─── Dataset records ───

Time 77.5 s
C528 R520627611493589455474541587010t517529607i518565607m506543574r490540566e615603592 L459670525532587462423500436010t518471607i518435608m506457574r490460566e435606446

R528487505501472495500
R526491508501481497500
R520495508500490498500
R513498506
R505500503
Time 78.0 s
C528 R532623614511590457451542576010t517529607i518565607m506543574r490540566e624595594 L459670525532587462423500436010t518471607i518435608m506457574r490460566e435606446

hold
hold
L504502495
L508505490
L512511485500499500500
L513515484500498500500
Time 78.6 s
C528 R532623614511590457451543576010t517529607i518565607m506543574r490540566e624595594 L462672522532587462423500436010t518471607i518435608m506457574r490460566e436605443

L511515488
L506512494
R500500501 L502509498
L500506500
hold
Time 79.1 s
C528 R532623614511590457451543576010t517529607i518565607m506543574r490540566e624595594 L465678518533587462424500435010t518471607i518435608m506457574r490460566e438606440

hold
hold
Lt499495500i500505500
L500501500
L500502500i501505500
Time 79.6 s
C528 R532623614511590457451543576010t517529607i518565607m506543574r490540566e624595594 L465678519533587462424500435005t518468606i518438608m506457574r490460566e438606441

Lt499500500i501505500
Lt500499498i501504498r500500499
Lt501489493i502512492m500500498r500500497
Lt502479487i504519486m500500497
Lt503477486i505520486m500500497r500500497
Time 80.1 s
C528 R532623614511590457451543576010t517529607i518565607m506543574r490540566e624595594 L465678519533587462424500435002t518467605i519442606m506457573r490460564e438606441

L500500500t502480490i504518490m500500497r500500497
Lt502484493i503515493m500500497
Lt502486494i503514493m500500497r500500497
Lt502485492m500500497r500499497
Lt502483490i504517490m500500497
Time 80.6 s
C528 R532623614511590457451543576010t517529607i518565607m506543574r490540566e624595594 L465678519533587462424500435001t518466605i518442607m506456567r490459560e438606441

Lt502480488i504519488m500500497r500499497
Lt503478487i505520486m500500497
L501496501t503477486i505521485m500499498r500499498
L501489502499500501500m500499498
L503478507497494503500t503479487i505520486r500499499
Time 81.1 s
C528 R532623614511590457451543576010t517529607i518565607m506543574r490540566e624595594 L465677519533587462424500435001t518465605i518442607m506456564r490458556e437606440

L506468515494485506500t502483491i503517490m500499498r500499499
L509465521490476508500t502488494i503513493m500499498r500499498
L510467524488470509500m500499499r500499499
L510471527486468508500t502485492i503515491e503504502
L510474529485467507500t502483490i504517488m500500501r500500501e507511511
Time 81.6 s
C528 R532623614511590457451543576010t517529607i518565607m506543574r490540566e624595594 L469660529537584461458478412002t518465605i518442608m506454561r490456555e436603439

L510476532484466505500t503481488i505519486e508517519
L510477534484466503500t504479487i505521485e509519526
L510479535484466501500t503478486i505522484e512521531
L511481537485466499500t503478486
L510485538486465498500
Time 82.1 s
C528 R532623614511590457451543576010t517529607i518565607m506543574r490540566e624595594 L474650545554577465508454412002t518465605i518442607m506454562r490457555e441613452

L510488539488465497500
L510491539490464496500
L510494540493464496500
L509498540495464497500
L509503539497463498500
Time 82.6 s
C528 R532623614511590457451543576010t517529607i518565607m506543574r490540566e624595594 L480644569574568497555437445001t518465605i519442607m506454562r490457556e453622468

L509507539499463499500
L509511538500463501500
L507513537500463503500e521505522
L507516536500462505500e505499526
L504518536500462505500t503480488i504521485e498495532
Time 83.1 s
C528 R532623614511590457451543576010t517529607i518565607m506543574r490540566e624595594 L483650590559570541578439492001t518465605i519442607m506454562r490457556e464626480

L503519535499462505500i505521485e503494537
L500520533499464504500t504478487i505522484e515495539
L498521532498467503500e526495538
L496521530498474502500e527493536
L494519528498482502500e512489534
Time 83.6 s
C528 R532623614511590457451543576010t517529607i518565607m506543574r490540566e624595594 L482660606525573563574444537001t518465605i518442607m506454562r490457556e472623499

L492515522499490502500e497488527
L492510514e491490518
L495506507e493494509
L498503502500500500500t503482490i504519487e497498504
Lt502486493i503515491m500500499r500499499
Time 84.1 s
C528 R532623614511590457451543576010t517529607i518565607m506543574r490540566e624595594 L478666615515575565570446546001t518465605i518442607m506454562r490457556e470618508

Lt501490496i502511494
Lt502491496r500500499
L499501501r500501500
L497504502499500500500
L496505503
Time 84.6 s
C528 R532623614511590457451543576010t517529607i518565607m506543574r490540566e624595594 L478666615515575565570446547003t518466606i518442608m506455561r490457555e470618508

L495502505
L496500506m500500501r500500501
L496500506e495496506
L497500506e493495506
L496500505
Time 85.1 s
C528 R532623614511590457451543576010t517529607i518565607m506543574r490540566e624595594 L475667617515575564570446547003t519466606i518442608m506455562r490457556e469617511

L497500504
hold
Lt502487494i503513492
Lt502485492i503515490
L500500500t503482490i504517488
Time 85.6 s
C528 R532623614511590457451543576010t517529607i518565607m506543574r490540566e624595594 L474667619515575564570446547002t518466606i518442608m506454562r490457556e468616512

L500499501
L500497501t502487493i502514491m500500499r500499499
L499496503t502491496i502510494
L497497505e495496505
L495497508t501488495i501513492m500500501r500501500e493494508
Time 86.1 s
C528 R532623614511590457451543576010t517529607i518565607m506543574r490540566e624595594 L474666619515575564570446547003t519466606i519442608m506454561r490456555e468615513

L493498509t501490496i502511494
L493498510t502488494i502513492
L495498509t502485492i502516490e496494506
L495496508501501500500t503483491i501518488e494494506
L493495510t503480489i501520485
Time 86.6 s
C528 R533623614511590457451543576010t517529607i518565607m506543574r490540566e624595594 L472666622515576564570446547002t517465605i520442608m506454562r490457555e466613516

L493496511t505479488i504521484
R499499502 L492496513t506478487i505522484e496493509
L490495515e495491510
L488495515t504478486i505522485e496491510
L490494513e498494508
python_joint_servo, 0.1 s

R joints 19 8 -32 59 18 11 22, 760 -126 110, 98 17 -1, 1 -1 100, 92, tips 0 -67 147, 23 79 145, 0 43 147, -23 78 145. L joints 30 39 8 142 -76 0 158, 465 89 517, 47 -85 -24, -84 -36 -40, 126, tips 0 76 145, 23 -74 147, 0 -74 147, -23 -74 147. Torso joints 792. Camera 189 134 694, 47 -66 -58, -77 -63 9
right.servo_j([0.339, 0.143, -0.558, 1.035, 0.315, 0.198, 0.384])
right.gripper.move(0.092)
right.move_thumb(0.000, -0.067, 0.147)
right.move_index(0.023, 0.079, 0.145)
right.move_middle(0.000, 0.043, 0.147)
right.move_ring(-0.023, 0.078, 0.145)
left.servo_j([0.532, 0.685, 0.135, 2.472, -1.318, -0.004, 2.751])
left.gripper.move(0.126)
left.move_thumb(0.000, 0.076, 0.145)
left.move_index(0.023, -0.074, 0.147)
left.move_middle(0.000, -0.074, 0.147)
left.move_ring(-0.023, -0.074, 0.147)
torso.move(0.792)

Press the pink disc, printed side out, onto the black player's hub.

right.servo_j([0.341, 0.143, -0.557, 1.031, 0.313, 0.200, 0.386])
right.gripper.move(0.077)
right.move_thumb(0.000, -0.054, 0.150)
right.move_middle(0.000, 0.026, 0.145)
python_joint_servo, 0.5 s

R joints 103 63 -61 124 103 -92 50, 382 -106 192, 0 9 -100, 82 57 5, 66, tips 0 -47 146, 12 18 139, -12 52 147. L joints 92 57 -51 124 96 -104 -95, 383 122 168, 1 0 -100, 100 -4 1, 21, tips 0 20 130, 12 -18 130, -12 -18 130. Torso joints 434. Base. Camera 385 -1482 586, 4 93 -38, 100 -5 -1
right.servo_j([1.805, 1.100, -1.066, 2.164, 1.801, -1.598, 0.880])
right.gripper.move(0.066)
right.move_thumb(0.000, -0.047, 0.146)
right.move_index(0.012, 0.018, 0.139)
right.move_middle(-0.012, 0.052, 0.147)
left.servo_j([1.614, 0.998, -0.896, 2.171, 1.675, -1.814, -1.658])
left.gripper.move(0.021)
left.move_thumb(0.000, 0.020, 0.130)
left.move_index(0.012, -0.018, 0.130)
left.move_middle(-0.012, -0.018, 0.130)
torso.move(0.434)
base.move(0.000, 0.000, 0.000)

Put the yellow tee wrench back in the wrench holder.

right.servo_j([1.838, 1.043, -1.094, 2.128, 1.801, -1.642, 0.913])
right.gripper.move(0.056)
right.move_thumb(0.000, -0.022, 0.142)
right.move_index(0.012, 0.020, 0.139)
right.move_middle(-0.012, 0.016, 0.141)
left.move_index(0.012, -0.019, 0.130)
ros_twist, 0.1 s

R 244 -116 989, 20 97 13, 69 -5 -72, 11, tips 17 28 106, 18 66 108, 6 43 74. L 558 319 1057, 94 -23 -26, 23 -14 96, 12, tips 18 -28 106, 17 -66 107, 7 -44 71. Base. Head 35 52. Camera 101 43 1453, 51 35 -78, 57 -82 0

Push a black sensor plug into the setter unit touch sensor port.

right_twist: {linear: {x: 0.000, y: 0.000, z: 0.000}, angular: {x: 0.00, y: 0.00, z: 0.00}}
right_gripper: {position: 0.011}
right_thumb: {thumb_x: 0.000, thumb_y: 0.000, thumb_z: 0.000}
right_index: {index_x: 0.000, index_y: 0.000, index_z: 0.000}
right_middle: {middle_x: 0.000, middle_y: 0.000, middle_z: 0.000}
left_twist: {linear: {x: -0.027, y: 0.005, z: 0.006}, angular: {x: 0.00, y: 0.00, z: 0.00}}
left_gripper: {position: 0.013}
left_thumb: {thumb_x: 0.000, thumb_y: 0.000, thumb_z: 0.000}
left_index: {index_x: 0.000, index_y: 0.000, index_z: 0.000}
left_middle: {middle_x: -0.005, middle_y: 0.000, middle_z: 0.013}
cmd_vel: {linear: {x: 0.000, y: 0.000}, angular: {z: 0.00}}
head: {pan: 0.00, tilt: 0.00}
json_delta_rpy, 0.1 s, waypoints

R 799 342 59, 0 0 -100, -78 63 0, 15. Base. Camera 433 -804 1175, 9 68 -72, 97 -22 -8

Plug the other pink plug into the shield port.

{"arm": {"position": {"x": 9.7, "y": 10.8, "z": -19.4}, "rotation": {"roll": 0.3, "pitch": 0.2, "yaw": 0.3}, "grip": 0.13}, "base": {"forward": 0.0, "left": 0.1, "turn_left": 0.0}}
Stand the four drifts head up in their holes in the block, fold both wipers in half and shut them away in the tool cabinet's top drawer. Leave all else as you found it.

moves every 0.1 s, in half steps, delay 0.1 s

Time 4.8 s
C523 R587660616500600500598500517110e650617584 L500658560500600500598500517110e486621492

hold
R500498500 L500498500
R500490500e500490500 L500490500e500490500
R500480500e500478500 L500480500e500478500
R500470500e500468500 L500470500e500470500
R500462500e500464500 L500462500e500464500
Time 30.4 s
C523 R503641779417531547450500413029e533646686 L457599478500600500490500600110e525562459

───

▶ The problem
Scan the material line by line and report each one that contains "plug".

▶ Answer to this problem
Push a black sensor plug into the setter unit touch sensor port.
Plug the other pink plug into the shield port.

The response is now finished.